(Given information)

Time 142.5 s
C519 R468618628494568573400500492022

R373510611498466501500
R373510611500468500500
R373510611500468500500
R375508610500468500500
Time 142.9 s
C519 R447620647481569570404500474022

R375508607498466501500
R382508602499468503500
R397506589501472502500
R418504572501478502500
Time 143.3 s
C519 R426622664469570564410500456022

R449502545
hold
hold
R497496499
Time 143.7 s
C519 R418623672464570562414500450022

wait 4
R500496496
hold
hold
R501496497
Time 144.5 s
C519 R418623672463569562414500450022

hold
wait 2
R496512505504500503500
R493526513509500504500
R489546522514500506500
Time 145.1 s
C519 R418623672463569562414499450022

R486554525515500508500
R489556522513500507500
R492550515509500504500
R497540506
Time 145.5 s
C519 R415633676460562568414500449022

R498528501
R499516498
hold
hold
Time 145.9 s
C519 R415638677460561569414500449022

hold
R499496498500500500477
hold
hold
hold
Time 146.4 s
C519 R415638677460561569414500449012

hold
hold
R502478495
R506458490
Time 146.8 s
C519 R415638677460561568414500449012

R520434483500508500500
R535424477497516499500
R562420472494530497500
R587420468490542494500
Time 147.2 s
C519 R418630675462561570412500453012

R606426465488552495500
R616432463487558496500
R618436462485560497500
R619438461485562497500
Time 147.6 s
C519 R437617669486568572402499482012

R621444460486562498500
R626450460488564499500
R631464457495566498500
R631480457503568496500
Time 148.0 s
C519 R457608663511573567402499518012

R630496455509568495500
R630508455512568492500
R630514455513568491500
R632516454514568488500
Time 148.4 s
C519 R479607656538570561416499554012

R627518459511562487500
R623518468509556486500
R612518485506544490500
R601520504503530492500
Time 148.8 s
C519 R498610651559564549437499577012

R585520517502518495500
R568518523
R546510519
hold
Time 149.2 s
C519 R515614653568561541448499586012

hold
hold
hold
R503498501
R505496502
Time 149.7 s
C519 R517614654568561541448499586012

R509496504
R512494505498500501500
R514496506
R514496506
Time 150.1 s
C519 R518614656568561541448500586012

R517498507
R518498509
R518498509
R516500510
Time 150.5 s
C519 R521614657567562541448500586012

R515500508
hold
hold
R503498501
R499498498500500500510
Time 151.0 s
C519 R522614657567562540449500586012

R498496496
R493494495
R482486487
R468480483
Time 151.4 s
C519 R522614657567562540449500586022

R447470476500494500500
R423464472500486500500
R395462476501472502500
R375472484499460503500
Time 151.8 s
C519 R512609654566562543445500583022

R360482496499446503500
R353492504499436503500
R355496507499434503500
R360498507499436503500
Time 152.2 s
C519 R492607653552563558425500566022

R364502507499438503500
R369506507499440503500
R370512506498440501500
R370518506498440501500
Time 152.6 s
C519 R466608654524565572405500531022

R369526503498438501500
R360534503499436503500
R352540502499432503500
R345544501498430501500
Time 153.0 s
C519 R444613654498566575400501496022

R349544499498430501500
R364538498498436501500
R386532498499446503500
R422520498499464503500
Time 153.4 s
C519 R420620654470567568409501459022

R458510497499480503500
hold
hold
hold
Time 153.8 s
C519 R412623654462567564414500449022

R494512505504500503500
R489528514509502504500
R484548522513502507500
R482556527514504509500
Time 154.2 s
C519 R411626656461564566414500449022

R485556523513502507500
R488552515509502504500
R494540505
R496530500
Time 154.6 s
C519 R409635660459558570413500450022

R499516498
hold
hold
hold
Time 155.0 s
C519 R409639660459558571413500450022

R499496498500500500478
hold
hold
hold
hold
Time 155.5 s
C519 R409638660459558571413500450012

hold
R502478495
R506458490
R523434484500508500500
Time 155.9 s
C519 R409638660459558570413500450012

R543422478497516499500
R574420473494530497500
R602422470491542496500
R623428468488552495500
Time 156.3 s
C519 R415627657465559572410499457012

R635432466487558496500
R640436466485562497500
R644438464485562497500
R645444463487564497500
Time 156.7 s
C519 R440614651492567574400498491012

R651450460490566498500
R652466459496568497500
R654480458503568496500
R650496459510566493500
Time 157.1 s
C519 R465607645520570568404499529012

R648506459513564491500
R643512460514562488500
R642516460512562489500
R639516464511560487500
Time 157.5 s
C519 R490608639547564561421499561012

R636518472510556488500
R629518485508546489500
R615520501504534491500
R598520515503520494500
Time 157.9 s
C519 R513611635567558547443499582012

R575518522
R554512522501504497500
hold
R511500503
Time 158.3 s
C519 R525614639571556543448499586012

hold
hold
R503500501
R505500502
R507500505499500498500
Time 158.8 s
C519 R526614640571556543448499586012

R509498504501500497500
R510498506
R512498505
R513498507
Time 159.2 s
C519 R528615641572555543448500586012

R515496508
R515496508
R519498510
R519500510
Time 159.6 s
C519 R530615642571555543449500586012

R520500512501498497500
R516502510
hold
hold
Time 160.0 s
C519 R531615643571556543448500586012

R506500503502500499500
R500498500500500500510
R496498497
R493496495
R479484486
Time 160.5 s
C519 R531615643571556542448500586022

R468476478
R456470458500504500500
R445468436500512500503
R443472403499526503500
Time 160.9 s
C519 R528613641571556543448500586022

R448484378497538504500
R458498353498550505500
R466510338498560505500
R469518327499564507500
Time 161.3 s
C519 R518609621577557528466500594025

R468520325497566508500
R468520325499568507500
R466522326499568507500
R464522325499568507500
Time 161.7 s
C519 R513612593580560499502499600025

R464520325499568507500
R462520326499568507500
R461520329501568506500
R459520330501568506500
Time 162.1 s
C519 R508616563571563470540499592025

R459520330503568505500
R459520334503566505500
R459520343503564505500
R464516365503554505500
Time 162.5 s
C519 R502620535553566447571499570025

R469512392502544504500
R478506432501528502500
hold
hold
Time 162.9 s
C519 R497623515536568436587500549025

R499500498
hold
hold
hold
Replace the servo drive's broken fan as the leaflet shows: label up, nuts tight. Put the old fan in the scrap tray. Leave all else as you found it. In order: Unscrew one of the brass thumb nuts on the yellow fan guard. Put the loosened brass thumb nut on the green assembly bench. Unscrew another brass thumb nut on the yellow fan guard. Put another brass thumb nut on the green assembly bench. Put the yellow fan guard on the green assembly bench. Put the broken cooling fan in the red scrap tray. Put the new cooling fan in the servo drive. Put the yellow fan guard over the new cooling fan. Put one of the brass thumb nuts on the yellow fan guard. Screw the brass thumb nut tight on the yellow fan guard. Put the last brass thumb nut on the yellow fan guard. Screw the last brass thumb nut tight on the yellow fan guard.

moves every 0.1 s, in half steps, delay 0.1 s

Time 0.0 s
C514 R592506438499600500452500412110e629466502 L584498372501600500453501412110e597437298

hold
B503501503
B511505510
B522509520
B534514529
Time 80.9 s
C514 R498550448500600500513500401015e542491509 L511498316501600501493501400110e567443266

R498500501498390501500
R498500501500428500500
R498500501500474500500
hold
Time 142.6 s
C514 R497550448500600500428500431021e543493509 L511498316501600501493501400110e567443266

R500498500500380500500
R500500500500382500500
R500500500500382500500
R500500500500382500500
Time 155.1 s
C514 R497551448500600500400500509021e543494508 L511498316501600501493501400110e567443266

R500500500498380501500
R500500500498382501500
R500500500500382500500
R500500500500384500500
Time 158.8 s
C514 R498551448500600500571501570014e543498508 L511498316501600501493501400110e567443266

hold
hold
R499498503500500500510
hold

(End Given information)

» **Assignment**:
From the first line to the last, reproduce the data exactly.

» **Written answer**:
Time 142.5 s
C519 R468618628494568573400500492022

R373510611498466501500
R373510611500468500500
R373510611500468500500
R375508610500468500500
Time 142.9 s
C519 R447620647481569570404500474022

R375508607498466501500
R382508602499468503500
R397506589501472502500
R418504572501478502500
Time 143.3 s
C519 R426622664469570564410500456022

R449502545
hold
hold
R497496499
Time 143.7 s
C519 R418623672464570562414500450022

wait 4
R500496496
hold
hold
R501496497
Time 144.5 s
C519 R418623672463569562414500450022

hold
wait 2
R496512505504500503500
R493526513509500504500
R489546522514500506500
Time 145.1 s
C519 R418623672463569562414499450022

R486554525515500508500
R489556522513500507500
R492550515509500504500
R497540506
Time 145.5 s
C519 R415633676460562568414500449022

R498528501
R499516498
hold
hold
Time 145.9 s
C519 R415638677460561569414500449022

hold
R499496498500500500477
hold
hold
hold
Time 146.4 s
C519 R415638677460561569414500449012

hold
hold
R502478495
R506458490
Time 146.8 s
C519 R415638677460561568414500449012

R520434483500508500500
R535424477497516499500
R562420472494530497500
R587420468490542494500
Time 147.2 s
C519 R418630675462561570412500453012

R606426465488552495500
R616432463487558496500
R618436462485560497500
R619438461485562497500
Time 147.6 s
C519 R437617669486568572402499482012

R621444460486562498500
R626450460488564499500
R631464457495566498500
R631480457503568496500
Time 148.0 s
C519 R457608663511573567402499518012

R630496455509568495500
R630508455512568492500
R630514455513568491500
R632516454514568488500
Time 148.4 s
C519 R479607656538570561416499554012

R627518459511562487500
R623518468509556486500
R612518485506544490500
R601520504503530492500
Time 148.8 s
C519 R498610651559564549437499577012

R585520517502518495500
R568518523
R546510519
hold
Time 149.2 s
C519 R515614653568561541448499586012

hold
hold
hold
R503498501
R505496502
Time 149.7 s
C519 R517614654568561541448499586012

R509496504
R512494505498500501500
R514496506
R514496506
Time 150.1 s
C519 R518614656568561541448500586012

R517498507
R518498509
R518498509
R516500510
Time 150.5 s
C519 R521614657567562541448500586012

R515500508
hold
hold
R503498501
R499498498500500500510
Time 151.0 s
C519 R522614657567562540449500586012

R498496496
R493494495
R482486487
R468480483
Time 151.4 s
C519 R522614657567562540449500586022

R447470476500494500500
R423464472500486500500
R395462476501472502500
R375472484499460503500
Time 151.8 s
C519 R512609654566562543445500583022

R360482496499446503500
R353492504499436503500
R355496507499434503500
R360498507499436503500
Time 152.2 s
C519 R492607653552563558425500566022

R364502507499438503500
R369506507499440503500
R370512506498440501500
R370518506498440501500
Time 152.6 s
C519 R466608654524565572405500531022

R369526503498438501500
R360534503499436503500
R352540502499432503500
R345544501498430501500
Time 153.0 s
C519 R444613654498566575400501496022

R349544499498430501500
R364538498498436501500
R386532498499446503500
R422520498499464503500
Time 153.4 s
C519 R420620654470567568409501459022

R458510497499480503500
hold
hold
hold
Time 153.8 s
C519 R412623654462567564414500449022

R494512505504500503500
R489528514509502504500
R484548522513502507500
R482556527514504509500
Time 154.2 s
C519 R411626656461564566414500449022

R485556523513502507500
R488552515509502504500
R494540505
R496530500
Time 154.6 s
C519 R409635660459558570413500450022

R499516498
hold
hold
hold
Time 155.0 s
C519 R409639660459558571413500450022

R499496498500500500478
hold
hold
hold
hold
Time 155.5 s
C519 R409638660459558571413500450012

hold
R502478495
R506458490
R523434484500508500500
Time 155.9 s
C519 R409638660459558570413500450012

R543422478497516499500
R574420473494530497500
R602422470491542496500
R623428468488552495500
Time 156.3 s
C519 R415627657465559572410499457012

R635432466487558496500
R640436466485562497500
R644438464485562497500
R645444463487564497500
Time 156.7 s
C519 R440614651492567574400498491012

R651450460490566498500
R652466459496568497500
R654480458503568496500
R650496459510566493500
Time 157.1 s
C519 R465607645520570568404499529012

R648506459513564491500
R643512460514562488500
R642516460512562489500
R639516464511560487500
Time 157.5 s
C519 R490608639547564561421499561012

R636518472510556488500
R629518485508546489500
R615520501504534491500
R598520515503520494500
Time 157.9 s
C519 R513611635567558547443499582012

R575518522
R554512522501504497500
hold
R511500503
Time 158.3 s
C519 R525614639571556543448499586012

hold
hold
R503500501
R505500502
R507500505499500498500
Time 158.8 s
C519 R526614640571556543448499586012

R509498504501500497500
R510498506
R512498505
R513498507
Time 159.2 s
C519 R528615641572555543448500586012

R515496508
R515496508
R519498510
R519500510
Time 159.6 s
C519 R530615642571555543449500586012

R520500512501498497500
R516502510
hold
hold
Time 160.0 s
C519 R531615643571556543448500586012

R506500503502500499500
R500498500500500500510
R496498497
R493496495
R479484486
Time 160.5 s
C519 R531615643571556542448500586022

R468476478
R456470458500504500500
R445468436500512500503
R443472403499526503500
Time 160.9 s
C519 R528613641571556543448500586022

R448484378497538504500
R458498353498550505500
R466510338498560505500
R469518327499564507500
Time 161.3 s
C519 R518609621577557528466500594025

R468520325497566508500
R468520325499568507500
R466522326499568507500
R464522325499568507500
Time 161.7 s
C519 R513612593580560499502499600025

R464520325499568507500
R462520326499568507500
R461520329501568506500
R459520330501568506500
Time 162.1 s
C519 R508616563571563470540499592025

R459520330503568505500
R459520334503566505500
R459520343503564505500
R464516365503554505500
Time 162.5 s
C519 R502620535553566447571499570025

R469512392502544504500
R478506432501528502500
hold
hold
Time 162.9 s
C519 R497623515536568436587500549025

R499500498
hold
hold
hold
Replace the servo drive's broken fan as the leaflet shows: label up, nuts tight. Put the old fan in the scrap tray. Leave all else as you found it. In order: Unscrew one of the brass thumb nuts on the yellow fan guard. Put the loosened brass thumb nut on the green assembly bench. Unscrew another brass thumb nut on the yellow fan guard. Put another brass thumb nut on the green assembly bench. Put the yellow fan guard on the green assembly bench. Put the broken cooling fan in the red scrap tray. Put the new cooling fan in the servo drive. Put the yellow fan guard over the new cooling fan. Put one of the brass thumb nuts on the yellow fan guard. Screw the brass thumb nut tight on the yellow fan guard. Put the last brass thumb nut on the yellow fan guard. Screw the last brass thumb nut tight on the yellow fan guard.

moves every 0.1 s, in half steps, delay 0.1 s

Time 0.0 s
C514 R592506438499600500452500412110e629466502 L584498372501600500453501412110e597437298

hold
B503501503
B511505510
B522509520
B534514529
Time 80.9 s
C514 R498550448500600500513500401015e542491509 L511498316501600501493501400110e567443266

R498500501498390501500
R498500501500428500500
R498500501500474500500
hold
Time 142.6 s
C514 R497550448500600500428500431021e543493509 L511498316501600501493501400110e567443266

R500498500500380500500
R500500500500382500500
R500500500500382500500
R500500500500382500500
Time 155.1 s
C514 R497551448500600500400500509021e543494508 L511498316501600501493501400110e567443266

R500500500498380501500
R500500500498382501500
R500500500500382500500
R500500500500384500500
Time 158.8 s
C514 R498551448500600500571501570014e543498508 L511498316501600501493501400110e567443266

hold
hold
R499498503500500500510
hold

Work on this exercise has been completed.